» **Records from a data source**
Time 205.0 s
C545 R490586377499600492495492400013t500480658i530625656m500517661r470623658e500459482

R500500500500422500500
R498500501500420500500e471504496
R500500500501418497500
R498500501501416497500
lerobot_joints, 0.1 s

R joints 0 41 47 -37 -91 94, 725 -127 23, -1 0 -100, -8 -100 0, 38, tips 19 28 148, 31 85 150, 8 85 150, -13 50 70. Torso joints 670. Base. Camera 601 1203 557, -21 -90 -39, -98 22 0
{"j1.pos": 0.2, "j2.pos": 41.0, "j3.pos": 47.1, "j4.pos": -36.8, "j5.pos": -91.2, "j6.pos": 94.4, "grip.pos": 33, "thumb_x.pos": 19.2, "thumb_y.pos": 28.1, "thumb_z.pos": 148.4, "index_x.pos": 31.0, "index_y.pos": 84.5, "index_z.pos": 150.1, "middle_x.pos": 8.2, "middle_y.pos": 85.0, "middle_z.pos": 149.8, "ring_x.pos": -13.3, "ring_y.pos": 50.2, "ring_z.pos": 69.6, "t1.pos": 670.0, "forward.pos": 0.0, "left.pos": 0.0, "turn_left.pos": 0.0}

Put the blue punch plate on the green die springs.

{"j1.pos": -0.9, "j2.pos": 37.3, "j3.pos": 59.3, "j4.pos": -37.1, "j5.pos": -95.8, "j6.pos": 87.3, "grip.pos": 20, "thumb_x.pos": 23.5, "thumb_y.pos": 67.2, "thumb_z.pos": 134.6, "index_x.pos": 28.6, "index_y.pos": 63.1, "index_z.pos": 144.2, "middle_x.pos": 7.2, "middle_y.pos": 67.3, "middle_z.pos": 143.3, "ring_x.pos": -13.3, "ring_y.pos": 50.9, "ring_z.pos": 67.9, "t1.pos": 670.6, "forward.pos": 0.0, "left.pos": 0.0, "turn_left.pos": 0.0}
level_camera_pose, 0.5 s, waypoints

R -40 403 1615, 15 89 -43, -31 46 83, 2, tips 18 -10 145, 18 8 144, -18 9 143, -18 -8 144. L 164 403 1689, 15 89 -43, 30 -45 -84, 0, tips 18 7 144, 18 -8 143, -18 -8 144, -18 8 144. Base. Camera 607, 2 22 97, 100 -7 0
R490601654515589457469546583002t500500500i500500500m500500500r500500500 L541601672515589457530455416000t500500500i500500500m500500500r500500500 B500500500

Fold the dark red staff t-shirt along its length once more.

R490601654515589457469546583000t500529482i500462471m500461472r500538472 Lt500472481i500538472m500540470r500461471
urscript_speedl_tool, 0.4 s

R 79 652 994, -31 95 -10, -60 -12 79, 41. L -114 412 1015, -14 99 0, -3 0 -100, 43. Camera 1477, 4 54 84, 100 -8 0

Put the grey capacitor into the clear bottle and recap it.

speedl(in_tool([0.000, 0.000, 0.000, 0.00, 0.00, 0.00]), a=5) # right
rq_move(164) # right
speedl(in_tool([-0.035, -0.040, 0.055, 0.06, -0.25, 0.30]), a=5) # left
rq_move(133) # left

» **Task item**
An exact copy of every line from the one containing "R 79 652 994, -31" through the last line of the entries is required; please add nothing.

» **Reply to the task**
R 79 652 994, -31 95 -10, -60 -12 79, 41. L -114 412 1015, -14 99 0, -3 0 -100, 43. Camera 1477, 4 54 84, 100 -8 0

Put the grey capacitor into the clear bottle and recap it.

speedl(in_tool([0.000, 0.000, 0.000, 0.00, 0.00, 0.00]), a=5) # right
rq_move(164) # right
speedl(in_tool([-0.035, -0.040, 0.055, 0.06, -0.25, 0.30]), a=5) # left
rq_move(133) # left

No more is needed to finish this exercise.